Выбрать главу

— Пришли, — констатировал мужчина, и Башира наконец подняла голову вверх. Прорицатель с широкой усмешкой наблюдал за тем, как госпитальерка переменилась в лице. Она бессознательно высвободила похолодевшую руку и прижала ладонь к устам. Широко раскрытые серо-голубые глаза защипало от слёз, а вскинутые брови отражали всю гамму эмоций от удивления, радости до ужаса и недоверия собственным органам чувств. Именно это испытываешь, когда получаешь то, о чём так мечтал и уже отчаялся получить. Нечто подобное её недавно заставил пережить Якуб, когда сделал шаг навстречу и проявил ответную симпатию, однако это же чувство теперь было смешано с невыносимой болью и воинственной эйфорией. Нетвёрдым шагом она преодолела каменные ворота, не отводя завороженного взгляда от гигантского красного здания католического храма. Над массивной дубовой дверью была изображена Дева Мария, а её добрый милосердный взгляд совсем не изменился с тех пор, когда госпитальеры ещё правили родосскими землями…

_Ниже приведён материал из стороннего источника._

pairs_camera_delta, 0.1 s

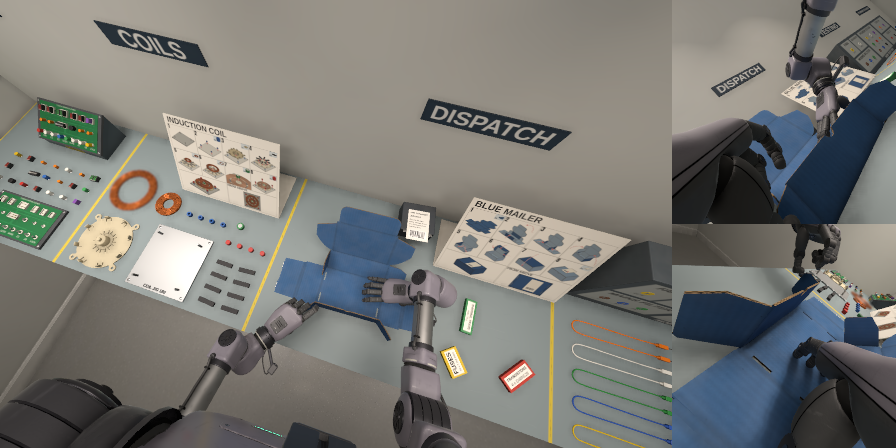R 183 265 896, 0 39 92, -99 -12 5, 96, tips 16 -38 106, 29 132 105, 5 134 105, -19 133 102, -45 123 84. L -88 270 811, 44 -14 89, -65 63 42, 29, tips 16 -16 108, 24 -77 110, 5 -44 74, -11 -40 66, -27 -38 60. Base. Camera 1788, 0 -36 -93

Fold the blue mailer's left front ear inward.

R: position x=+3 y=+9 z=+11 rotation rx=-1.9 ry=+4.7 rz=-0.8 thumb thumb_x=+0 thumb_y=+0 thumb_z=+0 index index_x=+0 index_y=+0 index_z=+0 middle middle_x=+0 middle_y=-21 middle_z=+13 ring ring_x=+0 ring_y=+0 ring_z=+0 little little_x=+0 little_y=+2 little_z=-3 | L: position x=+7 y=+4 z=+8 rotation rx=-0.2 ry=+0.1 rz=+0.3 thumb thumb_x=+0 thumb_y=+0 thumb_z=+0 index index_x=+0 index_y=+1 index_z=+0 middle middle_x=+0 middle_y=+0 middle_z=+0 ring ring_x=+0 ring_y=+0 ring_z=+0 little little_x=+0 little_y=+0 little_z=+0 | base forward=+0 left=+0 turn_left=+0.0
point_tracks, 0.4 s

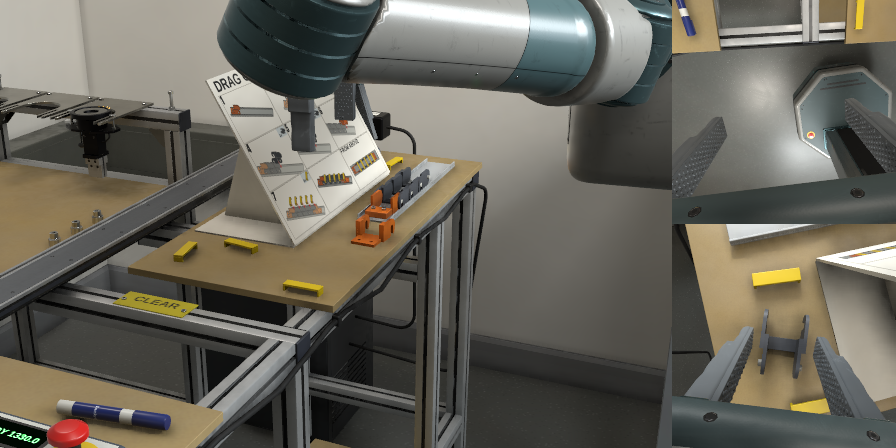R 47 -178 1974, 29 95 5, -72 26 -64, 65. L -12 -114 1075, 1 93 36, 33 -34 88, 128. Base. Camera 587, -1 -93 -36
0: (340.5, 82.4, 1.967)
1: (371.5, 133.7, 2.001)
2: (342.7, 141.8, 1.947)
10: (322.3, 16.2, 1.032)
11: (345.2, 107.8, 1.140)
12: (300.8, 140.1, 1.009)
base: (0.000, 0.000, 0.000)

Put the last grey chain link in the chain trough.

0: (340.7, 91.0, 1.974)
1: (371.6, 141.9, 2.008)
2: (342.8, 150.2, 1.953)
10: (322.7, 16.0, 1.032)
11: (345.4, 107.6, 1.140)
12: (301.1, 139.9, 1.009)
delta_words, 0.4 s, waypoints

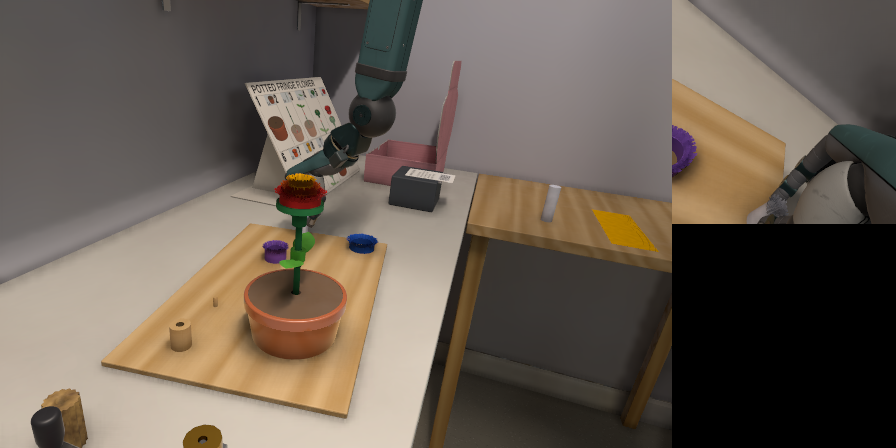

Эфенди остался за высокой оградой, не собираясь и шага сделать на территорию костёла, а Башира решительно направлялась ко входу в дом Господний. Дрожащими пальцами иоаннитка сжала дверную ручку и осторожно потянула на себя, изо всех сил сдерживая слёзы, но в тот момент, когда она ощутила такой родной и почти забытый запах ладана и розы, эмоции вырвались из своей клетки. Преклонив колено, девушка закрыла глаза руками и заплакала, лишь сила воли заставила её встать и перекреститься.

— Ханым Эфенди, могу я вам чем-то помочь? — из-за деамбулатория вышел встревоженный неожиданным визитом священник, и по-турецки, с заметным акцентом, обратился к вошедшей.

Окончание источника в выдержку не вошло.